1. today i worked at pearl street cafe. the last time i worked there was in august. today was so much fun. i thought i'd be dishpit all day, but really i worked window (sous-chef) and random kitchen prep...and THEN did dishes. (10 hours there) it was really cool working with dave and paul: they've got about 6 years experience working together, so it was fun to watch them cook up food for a table of 4, then 10, then 6, all in the same half hour--they were rushing around everywhere and not even speaking, they know eachother so well. and they love cooking and being busy. so i asked them if they ever fight...they agreed they're pretty much like any normal couple with the usual bickering...:D anyways it was weird being back at PSC---felt like i'd never left, and also at the same time like it's been more than just 4 months since i last worked there. gotta love the old dishpit. i really can do it with my eyes closed and everything---no problem at all. it's like a dance! (white girl, can't dance)
2. was going to be all about this comment that a friend of mine made. he told me yesterday that he and his friend decided (like a year ago!) that i would be a good candidate for 'casual dating' (in other words, "let's go out on a date or two but none of this crazy intense relationship business") so i'm still not entirely sure what i think about this. nice that i'm someone that they'd want to spend time with...yet, not someone to commit to in a relationship? i dunno if that's so nice. although i guess that comes later after the dating stage, eh. so what happened to all the dates then!? *as i sit here at home by myself on a friday night* sometimes being single can be a little frustrating.
3. i went to church three times yesterday, and then i went 'out for beers' with some christian friends. how do we interpret the fourth commandment here? (according to the heidelberg catechism: 'first, that the ministry of the gospels and the schools be maintained and that, especially on the day of rest, i diligently attend the church of God to hear God's Word, to use the sacraments, to call publicly upon the Lord, and to give Christian offerings to the poor.

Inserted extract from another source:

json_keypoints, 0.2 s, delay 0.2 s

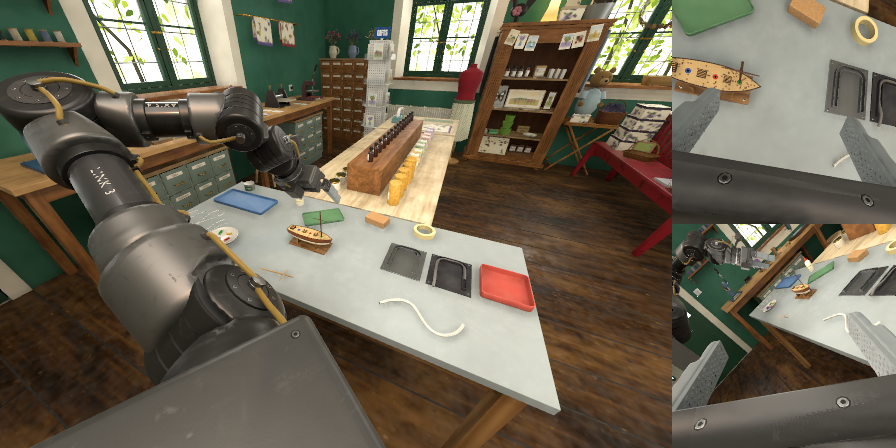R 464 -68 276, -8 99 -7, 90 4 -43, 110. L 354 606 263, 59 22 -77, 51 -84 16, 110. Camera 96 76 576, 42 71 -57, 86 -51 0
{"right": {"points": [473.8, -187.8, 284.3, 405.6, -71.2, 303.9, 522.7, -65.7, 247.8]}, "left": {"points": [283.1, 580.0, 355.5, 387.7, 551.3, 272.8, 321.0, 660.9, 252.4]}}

Second, that all the days of my life i rest from my evil works, let the Lord work in me through His Holy Spirit, and so begin in this life the eternal sabbath.') says nothing in there about going out for dinner with some christian friends after a church service. i'm not sure about the belgic confession or the canons of dort (two other summaries of the bible that my church uses to outline the reformed faith) ...so i can't get this out of my head/heart, that i went out for supper on a sunday and that if someone in the canref church found out they'd talk to me and talk to the elders and make a stink. i understand the canref avoiding pharisee-ish lines and just staying away from the whole issue, but this seems pharisee-ish in itself! let's just shun people now because they put the garbage out on sunday night. really ultra-conservative. in some ways i respect that, but in most ways i just want to turn around and go right back out for dinner next sunday (instead, i'm going to a PARTY...boils down to the same thing?) i didn't skip church to go out for dinner. and i really could go on forever, i don't think i'll figure out any straight direct black and white theologically sound answer right now so let's just leave it at that, do a little praying, ok.
4. on a lighter note...or anyways, for a bit of comic relief or something, i guess, i think (laughing yet? heck yes i am): i went to the ycc site (www.ycc.ca) because they're canref youth and i wanted to ask a question on the forum. go look at it! it's interesting. also very frustrating. just a small group of diehards, they're funny. but you know what made me most 'angry'? this one guy quotes five iron frenzy left right and centre. like he's buddy buddy with reese. HELLO!! I'M buddy buddy with reese! not you! haha i'm such a snob. i don't like sharing FIF with people who i don't really know well enough to sing along to the songs with. i don't like finding people who love them more than i do. (ryan, you're ok. and lynn! and sarah! the rest aren't. haha.) ok so there are people that i like who can listen to fif, and the people i don't like can't listen to them? wow i'm a jerk! ...i had to put that in there as a disclaimer. i WILL sing along with you. i don't like sharing my favourite quotes and favourite lyrics and favourite tunes and favourite band tshirt with other people, it's just something stupid that i have to deal with. but HAHA i just laugh. talk about handbook for the sellout. and then i turn around and make a copy of my favourite fif cd to get the next poor kid hooked on them. it's a conspiracy. an evil plan to save the world. i just don't like people. and yet, JC's my freshest friend. what a hypocrite! (me, not JC)---this isn't so funny after all.

1 comment:

justine said...

ding, you rock.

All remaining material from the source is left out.